— Ты еще не забросил художества? — любопытствует Сергий.
— Отнюдь! — живо отзывается Федор. — Для своей церкви в Ростове летось писал образа "Богоматери умиление", "Святого Петра" и "Николая Мирликийского".
— Ну что ж, напиши и меня! — разрешает Сергий, потаенно улыбаясь.
Федор пишет, ставши враз серьезным и строгим. Краски у него оказались уже разведены в крохотных чашечках, уложенных в берестяную коробку. Он внимательно взглядывает, примеривается, рот у него сжат, глаза сухи и остры. Сергий смотрит все с тою же потаенной улыбкой, любуется Федором. И — не славы ради! Но хорошо это, пусть те, кто меня знал, когда и поглядят на этот рисунок, исполненный вапою, и вспомнят нынешние, тогда уже прошлые годы…
Федор торопит себя, чуя, что и это в последний раз.

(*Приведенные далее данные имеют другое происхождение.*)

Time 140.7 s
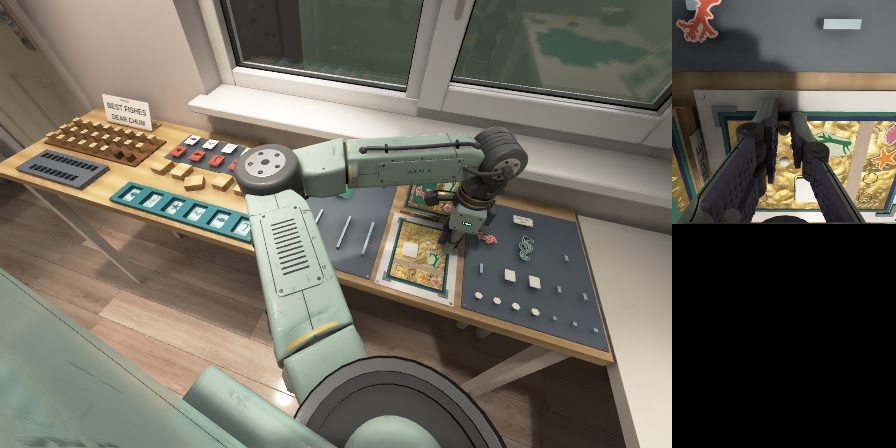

На висках и в подглазьях у него выступают крупные капли пота… Но вот он, кажется, кончил, и тотчас начинает бить большой колокол.
— Пойдешь? — протает Федор.
— Теперь, с твоею помочью, пойду! — отвечает Сергий.
Они медленно спускаются по ступеням кельи. Подскочивший келейник подхватывает Сергия под другую руку, и они почти вносят его в церковь и проводят в алтарь. Сергий знаком показывает Федору служить вместо себя. Федор готовно надевает ризу и епитрахиль, берет копие и лжицу, а Сергий сидит, пригорбясь, и смотрит на племянника, ощущая в сердце тепло и глубокий покой. Вот так! Именно так! Именно этого он желал и ждал все эти долгие годы! Чтобы Федор хоть раз заменил его в монастырской службе, именно заменил, взял в руки негасимую свечу, продолжил дело жизни, освятил прикосновением своим священные эти сосуды. И пусть это не навек, даже на один-единый раз, но пусть! Уходящая в незримую даль дорога, обряд, заповеданный Спасителем, миро, которое варят всегда с остатком прежнего, так что и неведомо, где и когда было оно сварено впервые. Быть может, в это миро опускал кисть, помазуя верных, еще Василий Великий или Иоанн Златоуст? Церковь сильна традицией, не прерываемой через века, чего не понимают все те, кто тщится внести новизны, изменить или отменить обряды далеких столетий: богумилы, павликиане, стригольники, манихеи, катары — несть им числа! А церковь стоит не ими, не их умствованиями, а прикосновением к вечности, тем, что причастная трапеза сия заповедана еще самим Горним Учителем, и несть греха в том, что первые христиане принимали вино и хлеб — тело и кровь Христову — в ладонь правой руки, а нынешние — прямо в рот. Но длится обряд, и смертные, раз за разом, век за веком исполняющие его, прикасаются к вечности.
После службы Федор доводит учителя вновь до постели. Кормит, поднося ему чашу с ухой, сдобренной различными травами, режет хлеб, разливает квас.
— Ты ешь, ешь сам! — просит Сергий. — Мне уже не надобно ничего!
После еды они сидят рядом, как два воробья, почти прижавшись друг к другу. Сполохи огня из русской печи бродят по их лицам, мерцает огонек лампады. Тихо. Тому и другому хорошо и не хочется говорить ни о чем.
— Ты в Москву? — спрашивает Сергий.
Федор молча кивает, оскучневши лицом. Он бы рад теперь никуда не уезжать, но дела епархии, дела пастырские…
— Не жди, езжай! — решает Сергий. — В сентябре поедешь назад, навести меня! Около месяца я еще проживу!
Федор кивает молча и не подымает головы, чувствуя, как слезы опять застилают ему глаза.
— Не погибнет Русь? — спрашивает он Сергия.
— Не погибнет! — отвечает тот. — Пока народ молод и не изжил себя, его невозможно убить, когда же он становит стар и немощен, его не можно спасти.
— Как Византию?
— Да, как Византию! Ты был там и знаешь лучше меня.
— Там это трудно понять! Большой город, непредставимо большой! Многолюдство, торговля, в гавани полно кораблей… Но сами греки! Если бы все, что они имеют, дать нам…
— Не ведаю, Федор! Быть может, когда мы будем иметь все это, то постареем тоже!
Трещит и стреляет в печи смолистое еловое бревно. Где-то скребет осторожная лесная мышь. Два человека, отец и сын, наставник и ученик, сидят рядом, подобравшись в своей долгой монашеской сряде, и смотрят в огонь. Им скоро расставаться — до встречи той уже не в нашем, но в горнем мире.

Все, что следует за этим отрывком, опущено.